Differential Diagnosis for Patient with Autoimmune Disease and Abnormal Pulmonary Function Tests
Single Most Likely Diagnosis
- Sarcoidosis: This condition is a common autoimmune disease that can cause pulmonary function abnormalities, including increased FVC and FEV1, but may also lead to low Peak Inspiratory Flow (PIF) due to upper airway involvement or other mechanisms.
Other Likely Diagnoses
- Rheumatoid Arthritis (RA) with Pulmonary Involvement: RA can cause various pulmonary manifestations, including interstitial lung disease, which might result in increased lung volumes (FVC and FEV1) in some cases, and low PIF due to airway involvement or muscle weakness.
- Systemic Lupus Erythematosus (SLE) with Pulmonary Involvement: SLE can affect the lungs in several ways, potentially leading to increased FVC and FEV1, and low PIF due to diaphragmatic weakness or other pulmonary complications.

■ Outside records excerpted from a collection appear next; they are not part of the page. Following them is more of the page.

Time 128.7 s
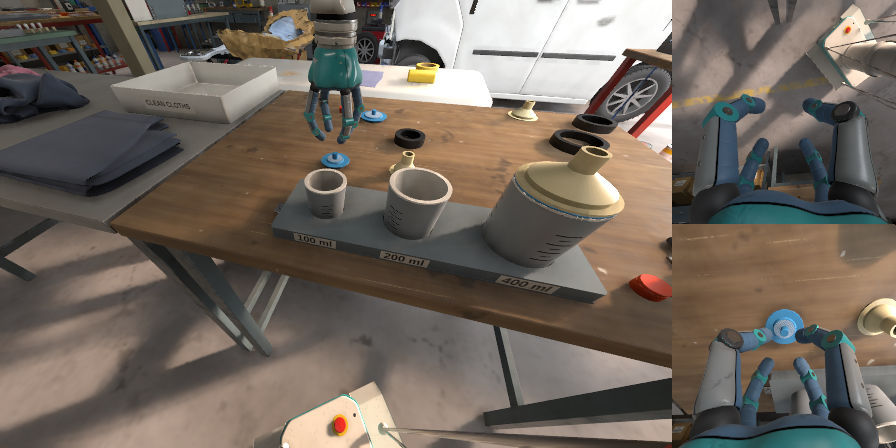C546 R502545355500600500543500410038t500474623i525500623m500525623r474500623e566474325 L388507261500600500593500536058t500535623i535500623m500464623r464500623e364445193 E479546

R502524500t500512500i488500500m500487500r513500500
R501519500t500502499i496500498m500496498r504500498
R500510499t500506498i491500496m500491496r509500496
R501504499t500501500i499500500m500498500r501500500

- Myasthenia Gravis: This autoimmune disease causes muscle weakness, which can affect the diaphragm and other respiratory muscles, leading to low PIF, and potentially increased FVC and FEV1 if the patient is able to perform the maneuver with sufficient force.
Do Not Miss Diagnoses
- Thymoma: Although rare, thymoma is associated with myasthenia gravis and can cause respiratory symptoms due to local compression effects or paraneoplastic syndromes, making it crucial not to miss.
- Pulmonary Embolism: While not directly related to autoimmune diseases, pulmonary embolism can cause sudden changes in pulmonary function and must be considered in any patient with new or worsening respiratory symptoms.
Rare Diagnoses
- Eosinophilic Granulomatosis with Polyangiitis (Churg-Strauss Syndrome): A rare autoimmune condition that can affect the lungs and cause various pulmonary function abnormalities, including those described.
- Relapsing Polychondritis: This rare disease can cause inflammation of the cartilaginous structures, including those in the trachea, potentially leading to abnormal pulmonary function tests, including low PIF.